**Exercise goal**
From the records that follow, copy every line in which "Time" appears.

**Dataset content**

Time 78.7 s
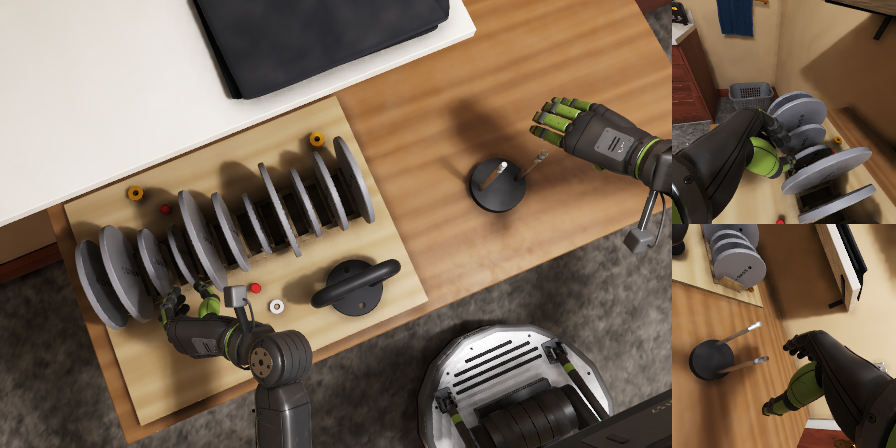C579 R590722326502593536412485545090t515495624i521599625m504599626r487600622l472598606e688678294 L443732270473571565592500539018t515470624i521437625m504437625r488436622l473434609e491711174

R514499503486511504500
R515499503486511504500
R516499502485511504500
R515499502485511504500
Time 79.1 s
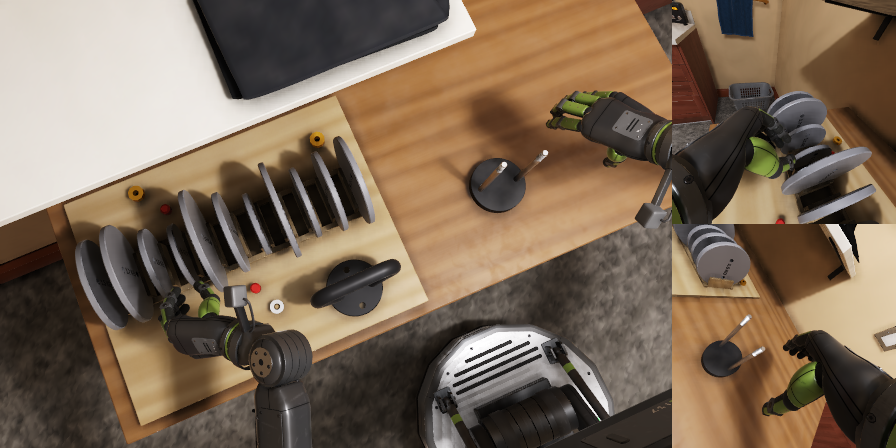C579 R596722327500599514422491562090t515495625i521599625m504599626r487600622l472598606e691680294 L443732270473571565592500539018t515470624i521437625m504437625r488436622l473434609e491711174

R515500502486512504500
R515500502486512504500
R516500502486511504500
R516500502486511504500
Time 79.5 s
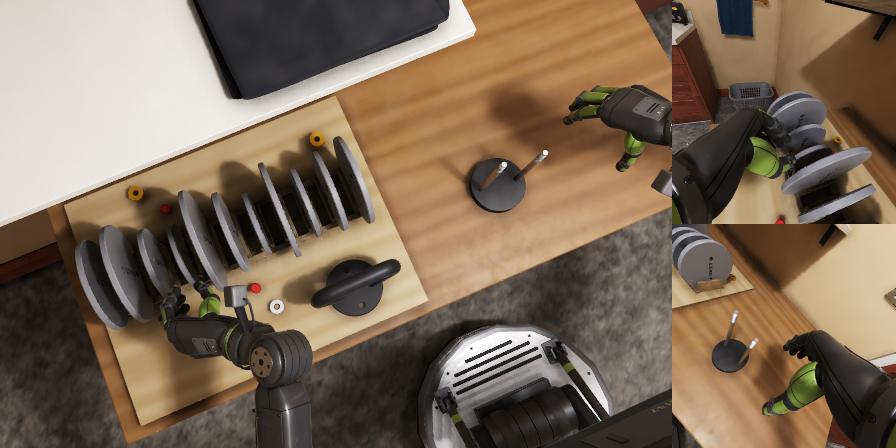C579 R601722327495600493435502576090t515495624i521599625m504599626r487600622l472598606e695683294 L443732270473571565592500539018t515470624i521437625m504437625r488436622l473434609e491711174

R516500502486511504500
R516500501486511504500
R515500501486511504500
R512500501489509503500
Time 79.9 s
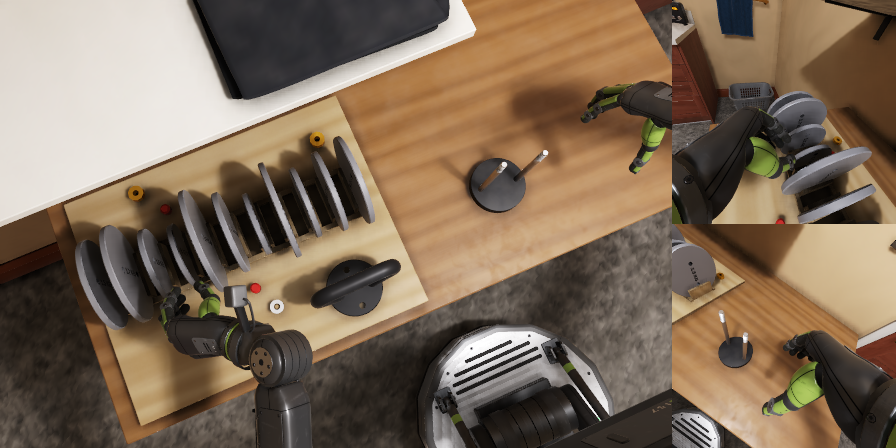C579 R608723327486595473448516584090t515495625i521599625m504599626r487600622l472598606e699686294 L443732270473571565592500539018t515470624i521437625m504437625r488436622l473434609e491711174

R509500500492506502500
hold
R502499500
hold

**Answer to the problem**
Time 78.7 s
Time 79.1 s
Time 79.5 s
Time 79.9 s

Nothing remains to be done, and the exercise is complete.